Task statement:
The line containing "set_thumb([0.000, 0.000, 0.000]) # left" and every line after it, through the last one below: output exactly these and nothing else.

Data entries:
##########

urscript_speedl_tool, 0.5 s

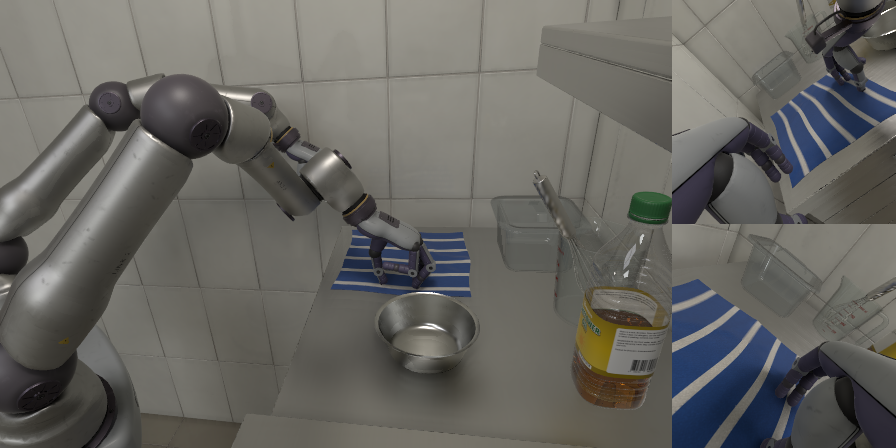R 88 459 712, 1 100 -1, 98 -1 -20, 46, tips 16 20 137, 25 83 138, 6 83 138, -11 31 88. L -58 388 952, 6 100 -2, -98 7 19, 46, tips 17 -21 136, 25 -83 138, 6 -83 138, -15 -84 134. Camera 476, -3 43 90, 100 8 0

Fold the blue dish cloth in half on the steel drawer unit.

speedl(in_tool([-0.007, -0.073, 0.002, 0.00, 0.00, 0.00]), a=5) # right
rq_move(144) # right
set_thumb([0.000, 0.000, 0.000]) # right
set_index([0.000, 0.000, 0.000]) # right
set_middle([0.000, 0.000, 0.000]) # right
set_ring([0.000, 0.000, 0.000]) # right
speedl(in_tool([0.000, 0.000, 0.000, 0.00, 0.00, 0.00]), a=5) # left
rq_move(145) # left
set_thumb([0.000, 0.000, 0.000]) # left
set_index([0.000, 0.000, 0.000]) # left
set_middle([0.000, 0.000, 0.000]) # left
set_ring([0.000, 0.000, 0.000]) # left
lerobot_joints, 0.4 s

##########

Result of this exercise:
set_thumb([0.000, 0.000, 0.000]) # left
set_index([0.000, 0.000, 0.000]) # left
set_middle([0.000, 0.000, 0.000]) # left
set_ring([0.000, 0.000, 0.000]) # left
lerobot_joints, 0.4 s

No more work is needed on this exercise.